O resultado foi obtido por Aurora Kesseli, pesquisadora do NASA Exoplanet Science Institute no IPAC, centro de ciência e dados do Caltech. Kesseli e colaboradores usaram novas observações espectroscópicas feitas pelo Very Large Telescope do Observatório Europeu do Sul para medir a velocidade do planeta e estimar sua taxa de rotação.
CoRoT-2 b intriga cientistas desde 2018, o planeta é do tipo “Júpiter quente”, essa classificação agrega grandes planetas gasosos que orbitam suas estrelas muito de perto. O motivo é a localização de sua região mais quente: ao contrário de outros Júpiteres quentes, cujo ponto de maior temperatura aparece levemente deslocado na direção do movimento orbital, o ponto quente do planeta chamado CoRoT-2 está na direção oposta.

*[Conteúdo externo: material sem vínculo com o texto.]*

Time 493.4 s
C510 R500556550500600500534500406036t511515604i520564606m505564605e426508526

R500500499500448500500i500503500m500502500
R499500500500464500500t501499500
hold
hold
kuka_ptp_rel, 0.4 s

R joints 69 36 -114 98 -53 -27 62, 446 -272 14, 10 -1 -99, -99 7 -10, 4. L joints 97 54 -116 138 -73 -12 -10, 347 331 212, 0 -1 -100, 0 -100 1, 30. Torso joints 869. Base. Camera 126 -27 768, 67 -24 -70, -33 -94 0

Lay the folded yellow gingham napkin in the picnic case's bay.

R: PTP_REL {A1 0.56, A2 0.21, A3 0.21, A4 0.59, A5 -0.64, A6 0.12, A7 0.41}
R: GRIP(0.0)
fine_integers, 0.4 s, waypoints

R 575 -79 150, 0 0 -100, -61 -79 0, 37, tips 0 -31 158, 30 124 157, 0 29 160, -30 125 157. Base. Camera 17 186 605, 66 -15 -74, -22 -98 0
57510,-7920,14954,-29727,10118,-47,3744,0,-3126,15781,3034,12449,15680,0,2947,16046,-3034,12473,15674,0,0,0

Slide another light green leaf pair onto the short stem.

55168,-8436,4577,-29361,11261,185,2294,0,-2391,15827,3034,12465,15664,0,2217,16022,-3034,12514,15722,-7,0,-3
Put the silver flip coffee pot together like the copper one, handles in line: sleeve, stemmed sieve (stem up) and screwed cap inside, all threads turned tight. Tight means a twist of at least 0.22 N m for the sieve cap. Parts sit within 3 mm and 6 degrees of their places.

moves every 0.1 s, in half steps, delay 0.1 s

Pesquisas anteriores levantaram três hipóteses para explicar a anomalia: nuvens escondendo parte da atmosfera, campos magnéticos interferindo na distribuição de calor, ou uma rotação mais lenta do que o esperado. Os novos dados apontam para a terceira opção.
Os pesquisadores ainda não sabem por que CoRoT-2 b rotaciona tão lentamente. Interações com sua estrela, processos internos do planeta ou outros fatores podem estar envolvidos. Mais observações serão necessárias para identificar a causa.
Mais de 5 mil planetas já foram confirmados fora do sistema solar. Kesseli observou que padrões considerados universais frequentemente revelam exceções à medida que novos dados surgem.
“Agora podemos ver que um modelo único não funciona, mesmo para planetas que estudamos há muito tempo. Cada vez que olhamos para outro Júpiter quente, aprendemos algo novo para refinar nossos modelos, que são úteis para entender não só os Júpiteres quentes, mas todos os tipos de exoplanetas”, disse ela.
Astrônomos esperam que observatórios futuros ofereçam respostas mais precisas. O Habitable Worlds Observatory e o Extremely Large Telescope são citados como instrumentos que permitirão medições mais detalhadas de atmosferas de exoplanetas, incluindo ventos, temperaturas e, possivelmente, mundos com características mais próximas às da Terra.
“Com a próxima geração de telescópios, poderemos fazer medições mais aprofundadas em mais planetas, talvez até em potencialmente habitáveis”, disse Kesseli. A pesquisa foi apresentada na 248ª reunião da Sociedade Astronômica Americana (AAS).